Prove that the statement $(1+2+3+ \cdots + n) \mid (1^m+2^m+3^m+ \cdots +n^m)$ is true for all odd numbers $m$

Question

My first idea to this problem is proved by induction (obviously by induction). So I tried to solve it by Induction, but after 30-45 minutes it just didn't give me enough information to prove it. Also I tried both weak and strong induction and get nothing.

Answer 1

Do you know modular arithmetic? This problem is much clearer to understand in that setting (it becomes obvious why the exponent $m$ is being taken as odd), while it seems totally opaque and strange as a plain induction problem.

Update: since you know modular arithmetic, then in order to show $1^m + 2^m + \cdots + n^m \equiv 0 \bmod n(n+1)/2$, take cases if $n$ is even or odd.

Suppose $n$ is even, so $n(n+1)/2 = (n/2)(n+1)$ where $n/2$ and $n+1$ are relatively prime. Mod $n$, we have $$ 1^m + 2^m + \cdots + n^m \equiv 1^m + 2^m + \cdots + (n-1)^m \bmod n $$ and $j^m + (n-j)^m \equiv j^m + (-j)^m \equiv j^m - j^m \equiv 0 \bmod n$ because $m$ is odd. Thus the sums $1^m + (n-1)^m$, $2^m + (n-2)^m$, and so on all vanish mod $n$. The only term that survives is the solitary term $(n/2)^m$, so $$ 1^m + 2^m + \cdots + n^m \equiv (n/2)^m \bmod n. $$ Now reduce modulo $n/2$ to kill off the right side, giving us $1^m + 2^m + \cdots + n^m \equiv 0 \bmod n/2$ when $n$ is even.

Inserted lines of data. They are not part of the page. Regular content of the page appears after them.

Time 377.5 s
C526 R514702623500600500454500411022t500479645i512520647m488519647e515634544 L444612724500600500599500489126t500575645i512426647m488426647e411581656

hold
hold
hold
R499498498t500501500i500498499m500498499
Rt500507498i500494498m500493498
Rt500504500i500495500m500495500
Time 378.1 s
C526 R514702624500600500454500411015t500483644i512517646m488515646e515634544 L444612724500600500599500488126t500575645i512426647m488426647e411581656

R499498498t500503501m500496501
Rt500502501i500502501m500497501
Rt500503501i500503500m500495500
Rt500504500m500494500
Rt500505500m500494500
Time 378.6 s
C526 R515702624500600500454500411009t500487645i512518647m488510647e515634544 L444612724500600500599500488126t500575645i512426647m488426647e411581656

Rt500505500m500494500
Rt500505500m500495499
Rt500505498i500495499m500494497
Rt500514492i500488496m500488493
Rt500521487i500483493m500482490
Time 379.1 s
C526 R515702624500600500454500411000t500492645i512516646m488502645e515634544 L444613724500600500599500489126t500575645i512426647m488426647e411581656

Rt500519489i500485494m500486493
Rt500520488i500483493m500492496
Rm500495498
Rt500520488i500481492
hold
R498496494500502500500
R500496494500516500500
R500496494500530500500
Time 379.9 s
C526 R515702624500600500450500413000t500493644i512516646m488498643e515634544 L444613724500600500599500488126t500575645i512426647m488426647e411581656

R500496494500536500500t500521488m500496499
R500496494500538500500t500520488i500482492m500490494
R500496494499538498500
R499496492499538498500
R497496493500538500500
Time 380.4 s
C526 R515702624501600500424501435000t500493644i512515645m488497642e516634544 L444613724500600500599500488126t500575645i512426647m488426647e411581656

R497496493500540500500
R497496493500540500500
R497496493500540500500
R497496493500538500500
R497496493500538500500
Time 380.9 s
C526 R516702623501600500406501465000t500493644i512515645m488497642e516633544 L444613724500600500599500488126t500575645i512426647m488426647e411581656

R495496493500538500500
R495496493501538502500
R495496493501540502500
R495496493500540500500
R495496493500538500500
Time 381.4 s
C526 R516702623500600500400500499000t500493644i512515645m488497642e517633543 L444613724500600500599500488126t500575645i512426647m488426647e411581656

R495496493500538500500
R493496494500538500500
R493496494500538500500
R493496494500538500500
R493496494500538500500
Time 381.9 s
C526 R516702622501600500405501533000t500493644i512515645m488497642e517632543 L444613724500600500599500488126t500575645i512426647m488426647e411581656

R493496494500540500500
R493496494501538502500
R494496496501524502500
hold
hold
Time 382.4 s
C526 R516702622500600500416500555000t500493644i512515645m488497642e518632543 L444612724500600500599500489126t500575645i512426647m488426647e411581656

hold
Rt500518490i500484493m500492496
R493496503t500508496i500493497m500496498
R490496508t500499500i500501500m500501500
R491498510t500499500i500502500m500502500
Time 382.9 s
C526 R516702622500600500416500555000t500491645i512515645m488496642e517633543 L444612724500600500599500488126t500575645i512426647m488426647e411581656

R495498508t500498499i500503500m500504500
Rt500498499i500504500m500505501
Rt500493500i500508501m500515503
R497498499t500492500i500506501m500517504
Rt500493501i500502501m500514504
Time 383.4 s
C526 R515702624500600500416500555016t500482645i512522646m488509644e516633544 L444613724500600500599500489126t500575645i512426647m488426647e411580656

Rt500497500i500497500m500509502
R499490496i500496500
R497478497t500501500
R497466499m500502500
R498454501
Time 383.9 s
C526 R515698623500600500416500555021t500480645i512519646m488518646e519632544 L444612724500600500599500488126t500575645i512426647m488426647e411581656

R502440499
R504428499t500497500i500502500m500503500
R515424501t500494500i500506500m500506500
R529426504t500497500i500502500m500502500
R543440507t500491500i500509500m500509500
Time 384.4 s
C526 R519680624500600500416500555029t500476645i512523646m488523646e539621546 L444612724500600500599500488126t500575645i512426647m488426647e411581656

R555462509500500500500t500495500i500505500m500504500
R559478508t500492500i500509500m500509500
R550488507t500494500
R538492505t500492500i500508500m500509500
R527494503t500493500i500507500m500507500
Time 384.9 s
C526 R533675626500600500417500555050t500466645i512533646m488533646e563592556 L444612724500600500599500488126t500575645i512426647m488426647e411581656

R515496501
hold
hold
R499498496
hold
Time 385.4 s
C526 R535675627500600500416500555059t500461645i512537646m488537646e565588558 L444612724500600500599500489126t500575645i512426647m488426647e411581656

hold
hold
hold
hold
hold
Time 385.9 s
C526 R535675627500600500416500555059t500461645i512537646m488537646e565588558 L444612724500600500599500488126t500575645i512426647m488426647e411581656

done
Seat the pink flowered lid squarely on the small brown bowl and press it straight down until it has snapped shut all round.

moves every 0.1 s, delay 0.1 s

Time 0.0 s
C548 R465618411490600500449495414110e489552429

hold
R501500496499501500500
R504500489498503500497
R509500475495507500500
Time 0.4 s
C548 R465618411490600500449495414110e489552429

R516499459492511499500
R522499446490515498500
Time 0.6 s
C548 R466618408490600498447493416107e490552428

Next, show $1^m + 2^m + \cdots + n^m \equiv 0 \bmod n+1$ because $j^m + (n+1-j)^m \equiv 0 \bmod n+1$, and these pairings account for everything on the left side since there is no middle term this time: $n+1$ is odd when $n$ is even.

Thus when $n$ is even, $1^m + 2^m + \cdots + n^m$ is divisible by $n/2$ and by $n+1$, which are relatively prime, so that sum is divisble by $n(n+1)/2$.

The case of odd $n$ is similar and left to you.